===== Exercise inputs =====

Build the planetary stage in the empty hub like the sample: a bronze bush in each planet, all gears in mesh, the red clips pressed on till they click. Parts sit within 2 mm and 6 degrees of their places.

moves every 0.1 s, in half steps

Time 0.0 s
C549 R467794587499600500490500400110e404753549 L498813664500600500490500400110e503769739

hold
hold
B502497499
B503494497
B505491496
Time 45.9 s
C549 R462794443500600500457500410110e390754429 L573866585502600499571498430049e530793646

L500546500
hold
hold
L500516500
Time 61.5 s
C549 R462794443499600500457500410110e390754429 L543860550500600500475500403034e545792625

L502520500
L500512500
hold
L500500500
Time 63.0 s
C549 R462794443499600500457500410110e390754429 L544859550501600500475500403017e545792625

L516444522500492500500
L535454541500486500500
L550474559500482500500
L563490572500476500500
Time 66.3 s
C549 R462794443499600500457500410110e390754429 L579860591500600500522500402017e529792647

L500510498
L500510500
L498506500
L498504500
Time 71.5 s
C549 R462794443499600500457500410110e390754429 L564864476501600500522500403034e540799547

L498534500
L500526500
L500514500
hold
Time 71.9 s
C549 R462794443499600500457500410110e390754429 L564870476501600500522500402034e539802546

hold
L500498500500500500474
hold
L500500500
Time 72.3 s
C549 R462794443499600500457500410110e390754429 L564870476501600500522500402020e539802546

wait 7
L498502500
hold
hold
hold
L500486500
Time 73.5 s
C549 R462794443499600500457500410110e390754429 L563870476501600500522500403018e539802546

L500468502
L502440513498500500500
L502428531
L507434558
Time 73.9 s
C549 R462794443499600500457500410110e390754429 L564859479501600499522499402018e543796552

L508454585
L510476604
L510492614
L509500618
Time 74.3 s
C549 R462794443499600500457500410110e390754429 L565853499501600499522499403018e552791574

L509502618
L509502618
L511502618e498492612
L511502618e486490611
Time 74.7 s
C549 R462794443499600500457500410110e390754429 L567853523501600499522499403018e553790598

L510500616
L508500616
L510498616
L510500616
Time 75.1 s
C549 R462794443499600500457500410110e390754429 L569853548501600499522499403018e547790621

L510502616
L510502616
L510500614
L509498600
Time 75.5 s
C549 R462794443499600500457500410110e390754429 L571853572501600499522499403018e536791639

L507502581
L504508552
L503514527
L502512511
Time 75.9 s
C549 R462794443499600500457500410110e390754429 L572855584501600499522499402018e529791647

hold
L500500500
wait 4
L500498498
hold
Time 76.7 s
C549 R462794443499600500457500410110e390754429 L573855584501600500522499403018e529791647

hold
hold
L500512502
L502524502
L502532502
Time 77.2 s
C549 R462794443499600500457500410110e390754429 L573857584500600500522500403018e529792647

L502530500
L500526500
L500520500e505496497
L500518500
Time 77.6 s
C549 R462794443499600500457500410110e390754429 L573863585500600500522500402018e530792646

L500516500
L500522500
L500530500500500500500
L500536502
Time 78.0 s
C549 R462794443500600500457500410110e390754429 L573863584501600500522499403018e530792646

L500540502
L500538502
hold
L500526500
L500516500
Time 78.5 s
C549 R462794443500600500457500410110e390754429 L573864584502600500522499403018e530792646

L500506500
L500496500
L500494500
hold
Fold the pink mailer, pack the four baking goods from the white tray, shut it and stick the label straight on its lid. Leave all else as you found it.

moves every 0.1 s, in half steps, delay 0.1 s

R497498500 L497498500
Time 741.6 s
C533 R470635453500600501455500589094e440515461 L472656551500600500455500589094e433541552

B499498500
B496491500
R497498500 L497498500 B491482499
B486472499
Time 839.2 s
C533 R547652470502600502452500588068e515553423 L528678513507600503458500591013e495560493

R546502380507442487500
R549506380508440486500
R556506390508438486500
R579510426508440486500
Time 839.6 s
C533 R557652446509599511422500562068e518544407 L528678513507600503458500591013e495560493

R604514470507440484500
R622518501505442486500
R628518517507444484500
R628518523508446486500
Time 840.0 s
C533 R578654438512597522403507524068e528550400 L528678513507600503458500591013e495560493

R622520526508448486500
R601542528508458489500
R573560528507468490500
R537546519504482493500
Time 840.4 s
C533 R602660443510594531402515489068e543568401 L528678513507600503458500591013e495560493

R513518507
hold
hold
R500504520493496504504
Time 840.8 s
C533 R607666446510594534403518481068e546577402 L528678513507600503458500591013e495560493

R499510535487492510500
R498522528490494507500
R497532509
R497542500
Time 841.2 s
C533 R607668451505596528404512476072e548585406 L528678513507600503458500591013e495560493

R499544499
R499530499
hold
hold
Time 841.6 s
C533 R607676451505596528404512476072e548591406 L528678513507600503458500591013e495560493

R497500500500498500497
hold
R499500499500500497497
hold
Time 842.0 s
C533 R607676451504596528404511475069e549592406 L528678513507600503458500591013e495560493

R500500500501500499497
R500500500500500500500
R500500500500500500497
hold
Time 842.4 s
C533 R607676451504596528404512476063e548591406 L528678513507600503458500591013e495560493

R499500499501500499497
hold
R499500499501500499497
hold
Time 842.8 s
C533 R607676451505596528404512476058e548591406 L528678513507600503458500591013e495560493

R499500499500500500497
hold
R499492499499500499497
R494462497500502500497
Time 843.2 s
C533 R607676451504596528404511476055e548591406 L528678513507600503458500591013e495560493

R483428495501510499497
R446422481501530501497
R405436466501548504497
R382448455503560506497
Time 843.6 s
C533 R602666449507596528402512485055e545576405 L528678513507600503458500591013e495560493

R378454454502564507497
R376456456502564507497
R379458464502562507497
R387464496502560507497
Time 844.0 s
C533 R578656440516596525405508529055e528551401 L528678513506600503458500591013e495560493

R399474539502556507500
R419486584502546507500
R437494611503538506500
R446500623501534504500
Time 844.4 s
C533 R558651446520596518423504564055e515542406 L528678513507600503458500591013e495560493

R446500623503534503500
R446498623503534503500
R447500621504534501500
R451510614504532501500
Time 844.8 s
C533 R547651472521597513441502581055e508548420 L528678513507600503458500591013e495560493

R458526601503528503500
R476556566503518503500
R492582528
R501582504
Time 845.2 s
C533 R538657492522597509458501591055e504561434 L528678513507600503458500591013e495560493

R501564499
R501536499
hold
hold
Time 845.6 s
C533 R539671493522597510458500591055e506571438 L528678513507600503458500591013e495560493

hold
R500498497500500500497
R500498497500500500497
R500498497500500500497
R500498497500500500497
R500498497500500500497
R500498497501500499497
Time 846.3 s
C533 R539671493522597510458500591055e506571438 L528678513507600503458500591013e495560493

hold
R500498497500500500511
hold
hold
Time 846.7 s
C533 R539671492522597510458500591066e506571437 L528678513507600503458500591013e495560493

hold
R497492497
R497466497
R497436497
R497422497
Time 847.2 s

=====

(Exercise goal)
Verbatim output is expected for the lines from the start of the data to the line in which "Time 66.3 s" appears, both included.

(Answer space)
Build the planetary stage in the empty hub like the sample: a bronze bush in each planet, all gears in mesh, the red clips pressed on till they click. Parts sit within 2 mm and 6 degrees of their places.

moves every 0.1 s, in half steps

Time 0.0 s
C549 R467794587499600500490500400110e404753549 L498813664500600500490500400110e503769739

hold
hold
B502497499
B503494497
B505491496
Time 45.9 s
C549 R462794443500600500457500410110e390754429 L573866585502600499571498430049e530793646

L500546500
hold
hold
L500516500
Time 61.5 s
C549 R462794443499600500457500410110e390754429 L543860550500600500475500403034e545792625

L502520500
L500512500
hold
L500500500
Time 63.0 s
C549 R462794443499600500457500410110e390754429 L544859550501600500475500403017e545792625

L516444522500492500500
L535454541500486500500
L550474559500482500500
L563490572500476500500
Time 66.3 s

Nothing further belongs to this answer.